There will always be tension between doing what is easy and expedient in the short term vs what's best for the long term stability of your applications and the health of your team.
This extends beyond merely the technology but also in the way that you relate to your team. If you fail to enforce your processes, let things slide, do not hold people accountable you are making things harder for yourself in the future. You always have to consider how your behavior and your actions today will impact your ability to lead in the future.
When you are an individual contributor you are generally only responsible for things you can directly impact. If you are tasked with building a new feature or application you will be able to control most elements of your work because you are the one doing the work. Once you have a team you will be responsible for more work than you could possibly do on your own. This means that you have to trust your team to be responsible for individual pieces and it is possible that they will fail to deliver as promised.
The gap between what you can directly control but are still responsible for can make new managers extremely uncomfortable.
How will I know if it's being done well? What happens if my team does a bad job? How will that reflect on me? The resulting tension you feel is a normal part of the chaos of managing a larger team. At some point the size of the team and the complexity of the project will make it impossible for you to have full control AND most importantly full visibility. There will be a lot of things happening that you will not be aware of and technological changes that you will not understand. You don't have time to read every new line of code.
Learning to be comfortable with the fact that you do not have control you only have influence is going to be challenging but is nonetheless a critical step. You must recognize the limits of your control, submit to the chaos, and go to work on the team.
The feedback loop in management is far slower than for an individual contributor which makes improving a challenge. Its harder to see the growth and development of your team when you're up close with them and all you can see are balls dropping and mistakes being made. Only when you take a step back and look over a longer time frame does it become easier to see their progress.

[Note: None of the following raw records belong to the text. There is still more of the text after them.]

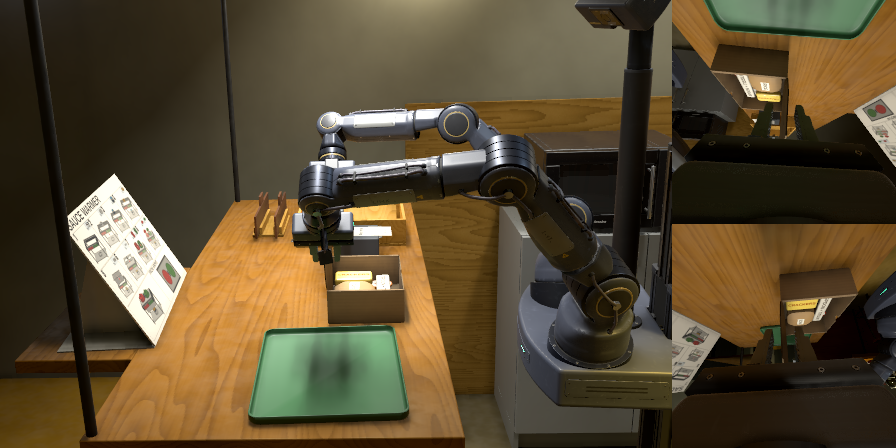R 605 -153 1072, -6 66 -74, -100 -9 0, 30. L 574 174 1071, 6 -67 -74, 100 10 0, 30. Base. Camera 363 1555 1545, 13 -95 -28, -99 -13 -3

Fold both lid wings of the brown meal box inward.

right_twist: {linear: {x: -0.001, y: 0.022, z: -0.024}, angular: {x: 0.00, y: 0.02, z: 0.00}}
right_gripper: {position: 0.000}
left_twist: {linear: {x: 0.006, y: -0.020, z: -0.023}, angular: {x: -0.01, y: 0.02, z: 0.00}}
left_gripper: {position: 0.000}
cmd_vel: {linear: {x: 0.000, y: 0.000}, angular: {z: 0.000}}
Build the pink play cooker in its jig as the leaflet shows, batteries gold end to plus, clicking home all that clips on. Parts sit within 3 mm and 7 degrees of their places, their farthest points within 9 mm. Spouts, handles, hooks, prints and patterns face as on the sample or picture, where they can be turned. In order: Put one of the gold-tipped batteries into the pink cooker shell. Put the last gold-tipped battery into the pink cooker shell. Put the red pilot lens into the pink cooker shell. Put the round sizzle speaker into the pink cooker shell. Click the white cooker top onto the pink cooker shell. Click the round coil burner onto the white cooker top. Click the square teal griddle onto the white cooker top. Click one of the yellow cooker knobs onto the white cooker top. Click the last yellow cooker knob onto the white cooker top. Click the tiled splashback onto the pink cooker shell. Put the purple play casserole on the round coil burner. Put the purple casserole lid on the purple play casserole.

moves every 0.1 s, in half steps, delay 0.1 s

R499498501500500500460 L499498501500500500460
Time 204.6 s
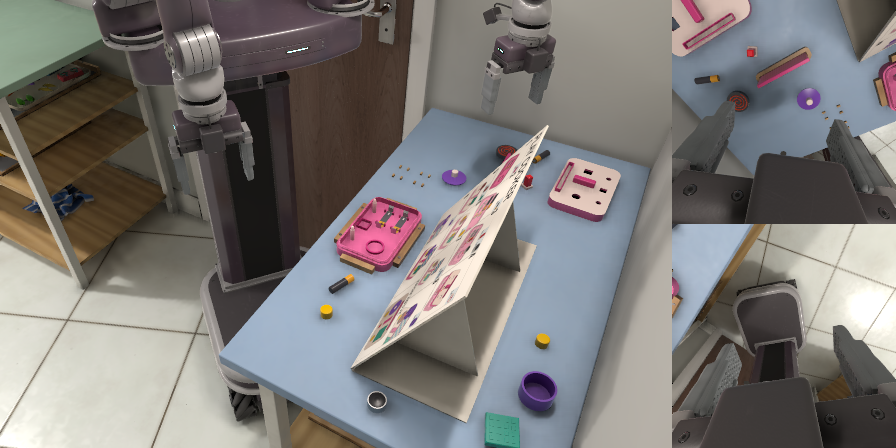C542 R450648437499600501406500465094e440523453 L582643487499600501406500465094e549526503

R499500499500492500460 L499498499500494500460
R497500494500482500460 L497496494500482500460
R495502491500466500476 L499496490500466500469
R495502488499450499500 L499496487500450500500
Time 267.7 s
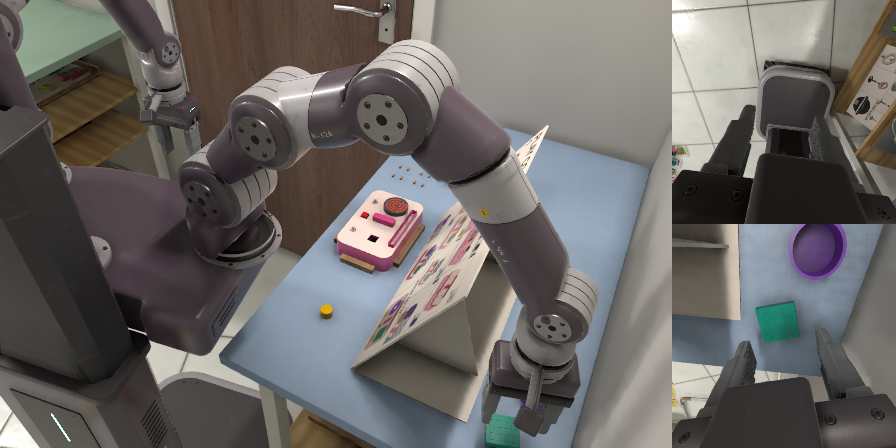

Your team members won't tell you where you're failing. Even if they really trust you they have very little incentive to tell you what you're doing wrong. You have to get creative about finding ways to solicit feedback in ways that make your team feel safe. You usually won't get good answers by just directly asking them. Would you ever give feedback to your boss and risk them not taking it well and damaging your relationship? No way! It's much safer to complain in private to your peers.
Because of this you have to find ways to measure team progress and grade yourself according to that scale. If your team is happy, engaged, excited and learning you are doing well but this won't always be obvious. While important, it's dangerous to evaluate your performance only on project delivery or application metrics etc. This is only half the story.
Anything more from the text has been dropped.